-¿Qué hora es? -me pregunta una de mis alumnas.
-Casi las dos, ya falta poco. -le contesto- Empezaremos a recoger en breve. -digo en alto a la clase.
Y poco a poco empiezan a organizarse, a dejar cada cosa en su sitio, tomar sus mochilas y prendas de abrigo de los colgadores y colocar las sillas encima de las mesas.
Sonrisas y alguna gracia mientras se ponen en fila.
Bajamos.
Hago 3 copias para aquellos que no encuentran una ficha de matemáticas que entregué el lunes y las reparto.
Nos despedimos de los que comen en el comedor y poco a poco de las que se van con su madre, su padre, su abuela, su amiga, su amigo.
Subo al coche con la felicidad de viernes, de lo afortunada que soy de volver a reencontrarme con esta sensación desde hacía tanto.
El camino está despejado.
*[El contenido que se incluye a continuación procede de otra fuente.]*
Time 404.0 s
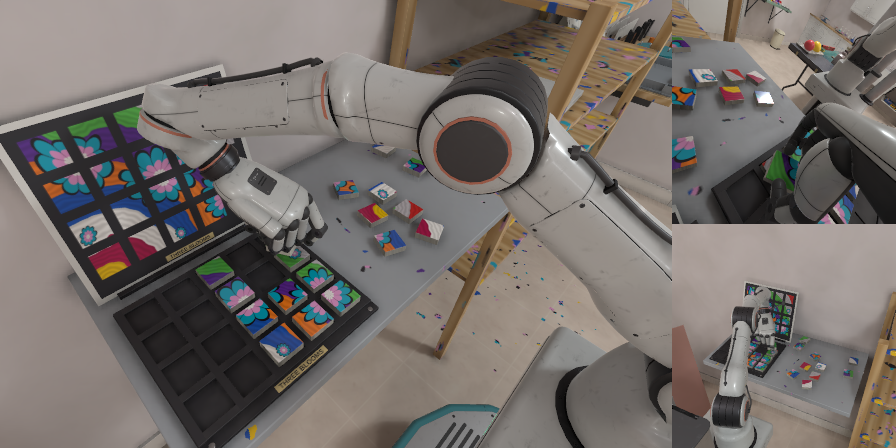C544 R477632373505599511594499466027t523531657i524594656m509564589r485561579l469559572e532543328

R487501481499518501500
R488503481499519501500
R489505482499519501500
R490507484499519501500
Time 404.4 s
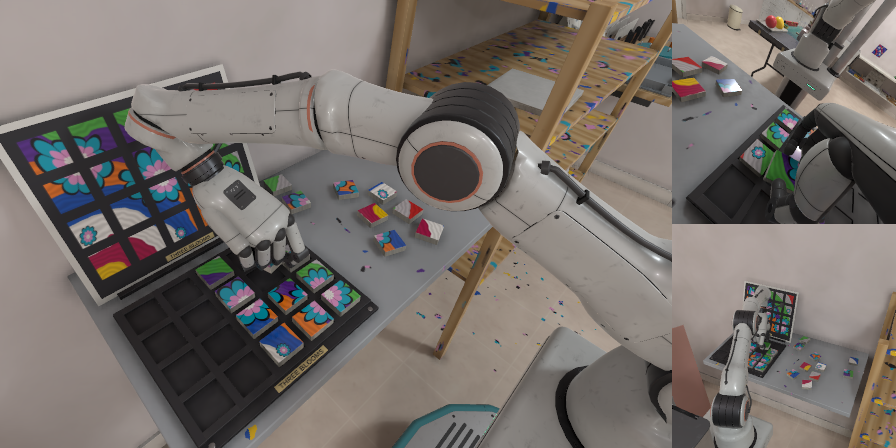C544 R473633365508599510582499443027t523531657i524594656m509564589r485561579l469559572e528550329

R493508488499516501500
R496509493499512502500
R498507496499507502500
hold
La mujer policía me hace una seña y me detengo, cruza el paso una familia y me señala que reinicie la marcha.
La rotonda está vacía hoy y un poco más adelante me ceden el paso para cambiarme de carril. Una furgoneta de reparto se salta el semáforo en rojo, menos mal que las chicas que esperaban ya se lo esperaban.
Siguiente rotonda, también vacía. Hoy llegaré prontísimo.
R. ya está en casa, alistando, seguro, cualquier cosa para esta tarde, para que la casa huela a viernes.
Mientras bajo las dos ventanillas delanteras recuerdo lo que haremos para comer y entra en el coche un riquísimo olor a guiso. Como el que hacía mi madre; con su cebolla pochada, su tomate, sus patatas, zanahorias y guisantes. Como hacía mi madre.
Estaría de cumpleaños mañana, mi madre.
Ya no temo olvidarla, estoy segura de que no lo haré nunca, nunca, nunca.